There are many interesting uses for monetary valuation that convince me it can sometimes have a place, but it shouldn’t be a go-to tool in the first instance. Monetary valuation may convince decision-makers to realise the irreplaceable services of nature, to treasure them deeply as sacred, delicate systems that we must protect and help thrive. However we should be very cautious about when it’s used. My pragmatic view is that monetary valuation can have an appropriate place in the discussion but in proportion with other tools and communications.

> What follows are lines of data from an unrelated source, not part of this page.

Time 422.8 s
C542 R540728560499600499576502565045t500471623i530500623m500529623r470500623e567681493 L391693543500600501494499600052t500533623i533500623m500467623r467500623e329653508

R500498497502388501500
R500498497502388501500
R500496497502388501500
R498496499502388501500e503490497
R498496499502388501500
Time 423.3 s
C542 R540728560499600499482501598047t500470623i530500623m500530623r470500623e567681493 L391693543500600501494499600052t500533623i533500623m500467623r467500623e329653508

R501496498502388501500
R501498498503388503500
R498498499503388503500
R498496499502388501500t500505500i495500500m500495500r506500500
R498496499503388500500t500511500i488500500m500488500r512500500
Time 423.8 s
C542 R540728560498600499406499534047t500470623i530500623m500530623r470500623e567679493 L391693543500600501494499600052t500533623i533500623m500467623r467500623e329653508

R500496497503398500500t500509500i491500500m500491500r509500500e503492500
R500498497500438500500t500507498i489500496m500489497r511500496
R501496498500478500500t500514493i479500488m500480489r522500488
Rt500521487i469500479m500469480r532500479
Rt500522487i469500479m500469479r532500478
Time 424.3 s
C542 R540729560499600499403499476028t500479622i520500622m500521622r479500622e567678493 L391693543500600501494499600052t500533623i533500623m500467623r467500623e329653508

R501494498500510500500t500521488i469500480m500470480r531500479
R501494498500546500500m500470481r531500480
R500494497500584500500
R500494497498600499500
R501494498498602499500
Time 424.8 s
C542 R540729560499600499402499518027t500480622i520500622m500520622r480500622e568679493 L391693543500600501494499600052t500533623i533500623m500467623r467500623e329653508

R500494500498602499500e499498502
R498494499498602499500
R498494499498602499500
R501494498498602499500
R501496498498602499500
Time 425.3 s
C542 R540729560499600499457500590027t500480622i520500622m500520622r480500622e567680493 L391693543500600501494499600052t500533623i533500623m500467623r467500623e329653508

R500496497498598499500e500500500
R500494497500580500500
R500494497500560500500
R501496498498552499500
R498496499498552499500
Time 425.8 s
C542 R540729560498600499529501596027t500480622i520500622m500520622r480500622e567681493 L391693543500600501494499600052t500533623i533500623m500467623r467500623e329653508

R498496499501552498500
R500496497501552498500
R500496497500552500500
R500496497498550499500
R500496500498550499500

Its purpose must be well communicated, together with its accuracy, as it’s no use bringing shoddy evidence to the table.

I also believe that we should also not allow monetary valuation to dominate the debate when the moral arguments are clear. Douglas McCauley, a professor at Stanford University argues against the central role of monetary values in decision making, suggesting that protecting ecosystem services should be framed predominantly as a moral issue; as the right thing to do, rather than reduced to the financial bottom line. McCauley suggests that policy-makers can be driven by more than the financial bottom line and believing otherwise is “akin to saying that civil-rights advocates would have been more effective if they provided economic justifications for racial integration” (McCauley 2006). 

Many social and environmental justice campaigners have experienced how decision making in the real world often does not follow evidence-based, rational processes. The reality is that decisions are made rashly and that the those in power can be manipulated or will act selfishly to win favour with one group over another. While monetary valuation clearly has some flaws, both practically and philosophically, it is another tool we can add to the toolbox. You never know when it might come in handy, but we just need to be very careful how and when to use it.

References

Chaisson, E.J., 2002. Cosmic Evolution: The Rise of Complexity in Nature. Harvard University Press, Cambridge, MA.

Costanza, R., 2006. Nature: ecosystems without commodifying them [Correspondence]. Nature 443, 749.

Costanza, R., de Groot, R., Sutton, P., van der Ploeg, S., Anderson, S.J., Kubiszewski, I., 2014. Changes in the global value of ecosystem services. Global Environ. Change, 26, 152–158.

Eigenbrod, F., Armsworth, P.R., Anderson, B.J., Heinemeyer, A., Gillings, S., Roy, D.B., Thomas, C.D. and Gaston, K.J., 2010. The impact of proxy-based methods on mapping the distribution of ecosystem services. Journal of Applied Ecology, 47(2), pp. 377-385.

McCauley, D. 2006. Selling out on nature [Commentary]. Nature 443, 7107: 27-8.

Monbiot, G., 2012. Putting a price on the rivers and rain diminishes us all. The Guardian.